Hunting spiders are very smart animals, even the little jumping spiders. They all know very well what they are doing, because they have to make plans and strategics to catch their prey, something what the spiders with webs don’t need.
There is a very cool sci-fi novel called Children of Time in which jumping spiders are accidentally uplifted and evolve into an intelligent species.
The videos of it are cute too. The little frogs follow the spiders around and do a little squishy squishy underneath them where they’re safe and protected by their big strong spider pals.
Spider frog! spider frog! Does whatever a spider frog does!
If a frog had the proportional strength, speed and agility of a spider, would that be an upgrade or a downgrade?
I hope the teeny frogs give the spiders hell like cats do to us.

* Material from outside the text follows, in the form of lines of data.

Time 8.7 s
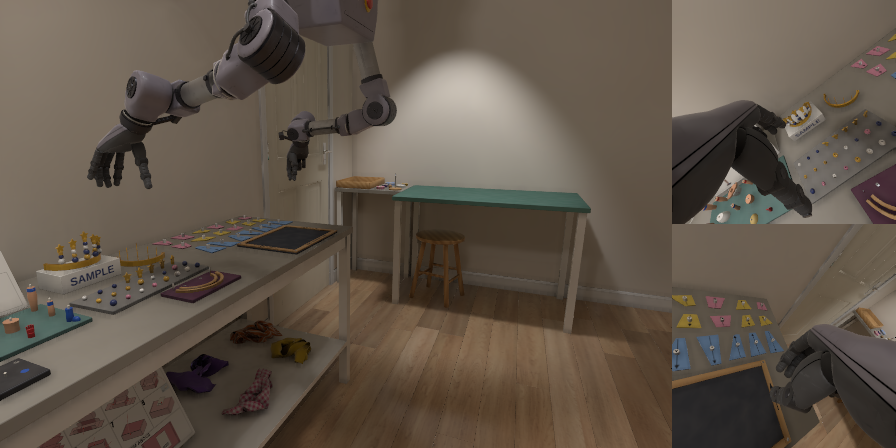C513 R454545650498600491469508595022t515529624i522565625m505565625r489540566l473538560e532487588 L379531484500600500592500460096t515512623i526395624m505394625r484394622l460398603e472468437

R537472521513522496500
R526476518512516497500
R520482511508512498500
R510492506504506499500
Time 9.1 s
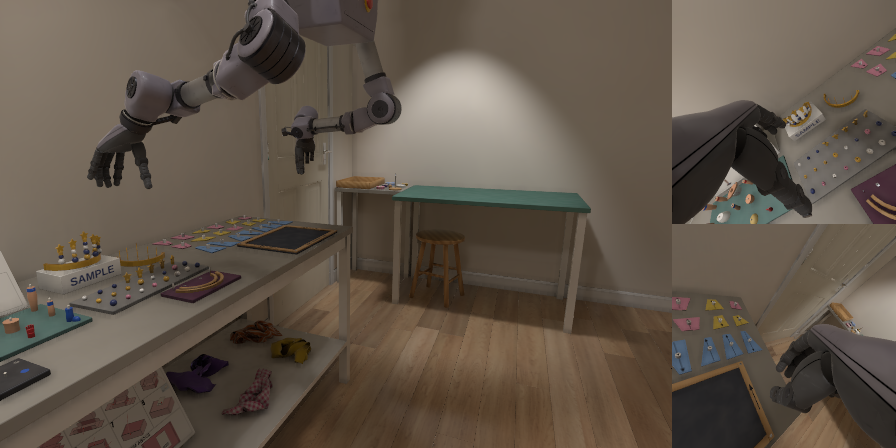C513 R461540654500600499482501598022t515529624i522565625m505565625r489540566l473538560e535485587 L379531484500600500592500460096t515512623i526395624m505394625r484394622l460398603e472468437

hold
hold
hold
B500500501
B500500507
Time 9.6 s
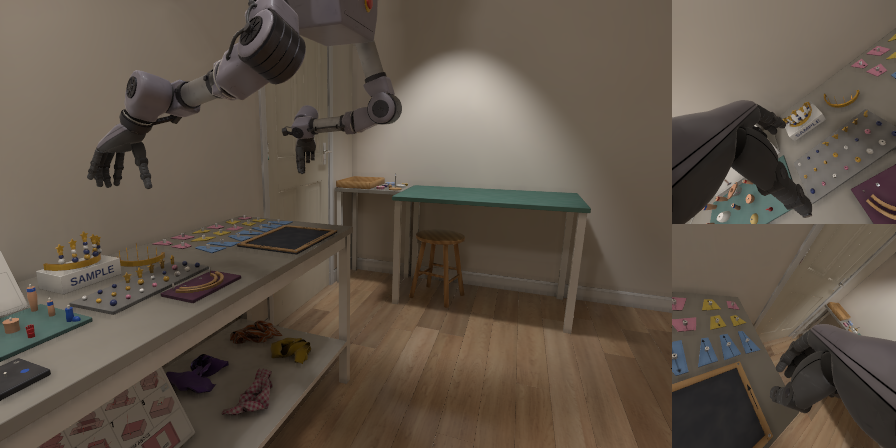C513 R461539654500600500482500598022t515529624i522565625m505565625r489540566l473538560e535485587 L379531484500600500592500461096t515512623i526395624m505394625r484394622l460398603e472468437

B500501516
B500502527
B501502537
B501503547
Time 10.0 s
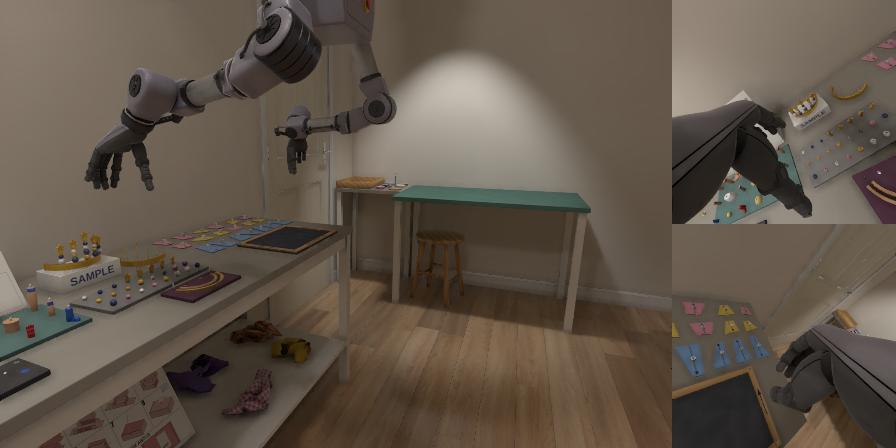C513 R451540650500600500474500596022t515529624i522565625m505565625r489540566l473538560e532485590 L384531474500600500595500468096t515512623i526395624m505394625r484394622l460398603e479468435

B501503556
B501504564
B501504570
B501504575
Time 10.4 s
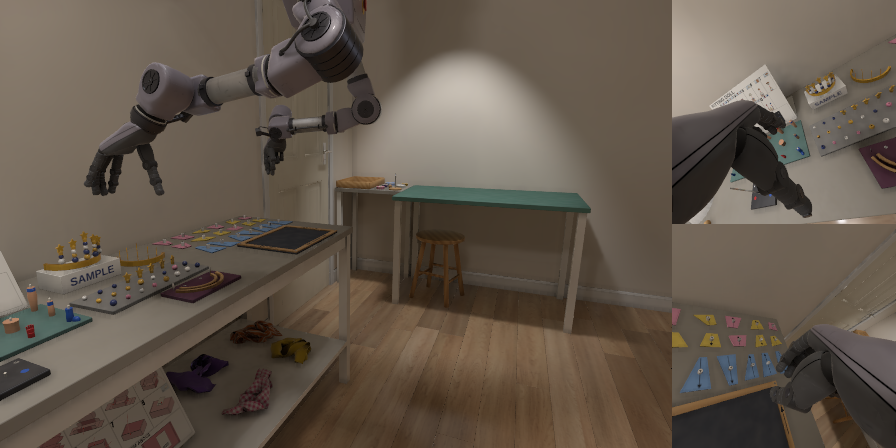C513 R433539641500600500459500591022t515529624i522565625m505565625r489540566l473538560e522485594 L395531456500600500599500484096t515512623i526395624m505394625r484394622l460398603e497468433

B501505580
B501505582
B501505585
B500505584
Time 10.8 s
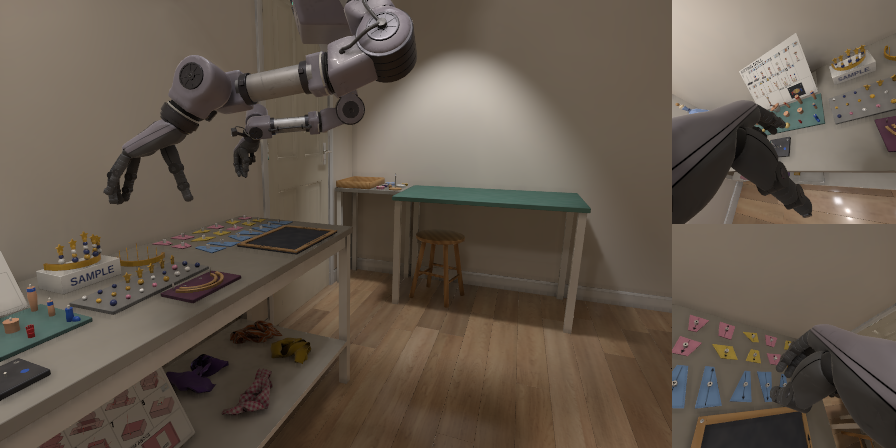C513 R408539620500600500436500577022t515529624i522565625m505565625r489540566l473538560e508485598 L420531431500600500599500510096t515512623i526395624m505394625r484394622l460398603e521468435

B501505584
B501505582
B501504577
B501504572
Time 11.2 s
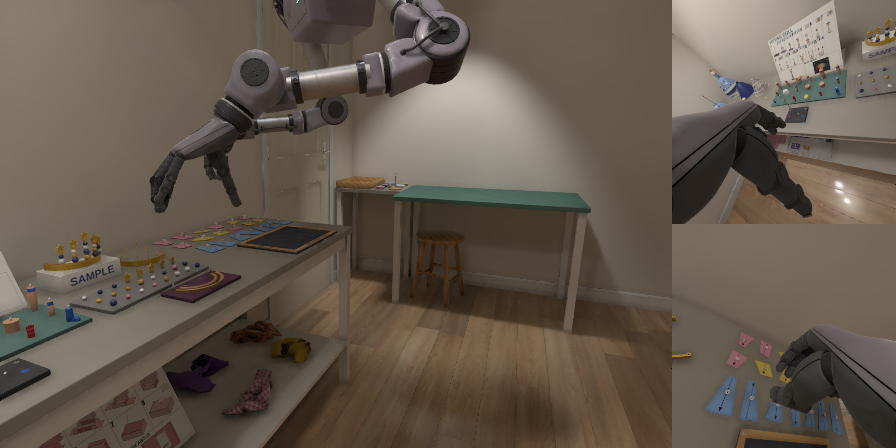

The spiders tell themselves that they’re keeping the tiny frogs around because they’re killing pests and also kind of cute but, really, there is a brain parasite in the frogs’ feces - tiny amounts of which are all over the floor of the spiders’ burrows - which makes the spiders believe this.
So it looks like the frogs mentioned in this meme are microhylids, and for some further info:
Crocraft & Hambler (1989) noted that the frog seemed to benefit from living in proximity to the spider by eating the small invertebrates that were attracted to prey remains left by the spider. The frog presumably also benefits by receiving protection: small frogs like this are preyed on by snakes and large arthropods, yet on this occasion we have a frog that receives a sort of ‘protection’ from a large, formidable spider bodyguard. Hunt (1980) suggested that the spider might gain benefit from the presence of the frog: microhylids specialise on eating ants, and ants are one of the major predators of spider eggs. By eating ants, the microhylids might help protect the spider’s eggs.
This is also super cute behaviour:
Young spiders have sometimes been observed to grab the frogs, examine them with their mouthparts, and then release them unharmed.
Apparently the spiders’ protectiveness can also be pretty overt:
Karunarathna & Amarasinghe (2009) reported how several Poecilotheria were seen attacking individuals of Hemidactylus depressus (a gecko) after the latter tried eating the eggs of the frogs the spiders were sharing their tree holes with.
And some ideas on why this might be an example of mutualistic behaviour rather than commensalism:
…the spider seems to benefit in that the frogs eat the ants that might ordinarily attack the spider’s eggs. Due to their small size, ants are presumably difficult for the spiders to deal with, and they might be effectively helpless against them.
But do they pet them?
From another comment: https://aussie.zone/comment/7627328
Young spiders have sometimes been observed to grab the frogs, examine them with their mouthparts, and then release them unharmed.